Although long-term nicotine treatment decreased nicotine-evoked 3H-dopamine release, l-dopa administration did not affect the release of radioactive dopamine from striatal synaptosomes. This finding was not unexpected as the current studies evaluate release of exogenously added 3H-dopamine loaded into a synaptosomal preparation. In contrast, release of endogenous dopamine from synaptosomes is most likely increased in striatum of l-dopa-treated rats, especially as striata are harvested an h after l-dopa administration. Evidence for such an assumption is based on the studies showing that striatal dopamine levels are elevated after l-dopa treatment. Interestingly, the increase was most prominent in striatum of dyskinetic compared with non-dyskinetic rats, suggesting that enhanced dopamine levels may underlie the development of dyskinesias (Carta et al. 2006).

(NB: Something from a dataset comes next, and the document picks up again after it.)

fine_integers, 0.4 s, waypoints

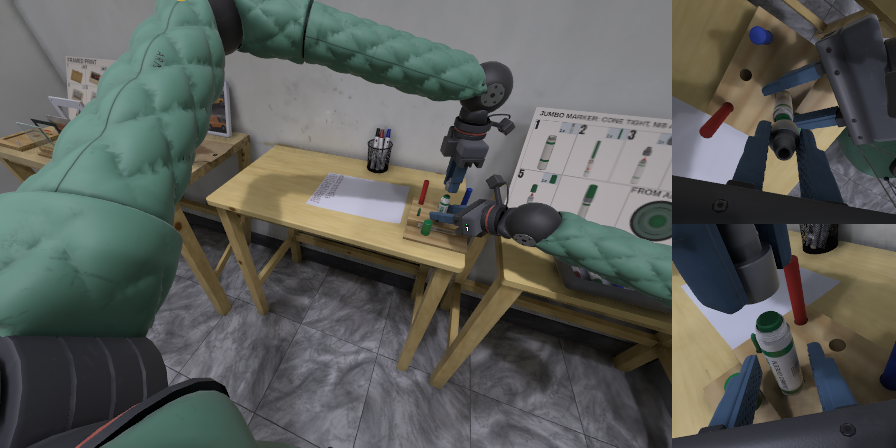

These studies in rats show that chronic nicotine treatment reduces various components of both striatal α6β2* and α4β2* nAChR-mediated dopamine release. However, we found no decrease in striatal 3H-dopamine release in a recent study in Parkinsonian monkeys treated with nicotine (Quik et al. 2013). These discrepant results may be because of differences in the treatment regimen as the rats were implanted with nicotine minipumps, which provides a constant level of nicotine exposure while the monkeys were given nicotine in the drinking water, which yields intermittent nicotine exposure. Minipump nicotine administration has been reported to yield more pronounced changes in striatal nAChRs (Moretti et al. 2010). Differential effects may also arise because of species differences in nAChR regulation. Long-term nicotine treatment resulted in 30–50% declines in α6β2* nAChR levels in rodents, but only a small or no change in α6β2* nAChR levels in monkeys (Lai et al. 2005; McCallum et al. 2006). The increased number of animals in this study (9–13 rats/group) also improves the ability to discriminate differences between treatment groups.
In addition to pre-synaptic dopaminergic mechanisms, l-dopa treatment also results in a host of post-synaptic changes that contribute to LIDs. These may arise as a result of enhanced stimulation of dopamine D1, and possibly D2, receptors, and the consequent activation of downstream signaling mechanisms by dopamine derived from exogenous l-dopa (Berthet and Bezard 2009; Cenci and Konradi 2010). An accumulating literature also indicates that dysregulated release of dopamine from serotonergic neurons may exacerbate LIDs that arise with therapeutic doses of l-dopa (Carta et al. 2007; Cenci 2007; Munoz et al. 2008; Nahimi et al. 2012). Studies to determine whether nicotine modulates post-synaptic mechanisms remain to be done.
In summary, our previous work had shown that chronic nicotine treatment improved l-dopa-induced AIMs in several Parkinsonian animal models. The present results provide a mechanistic basis for these findings by showing that long-term nicotine treatment decreased both α6β2* and α4β2* nAChR-mediated 3H-dopamine release from striatal synaptosomes. Long-term nicotine treatment also reduced 125I-α-CtxMII-binding sites, suggesting that receptor down-regulation may underlie the α6β2* nAChR-mediated decrease in release. By contrast, α4β2* nAChR desensitization may contribute to the α4β2* nAChR-mediated decline in striatal 3H-dopamine release. Overall, these data suggest that nicotine may improve LIDs in moderate Parkinson's disease by decreasing α6β2* and α4β2* nAChR striatal dopaminergic function.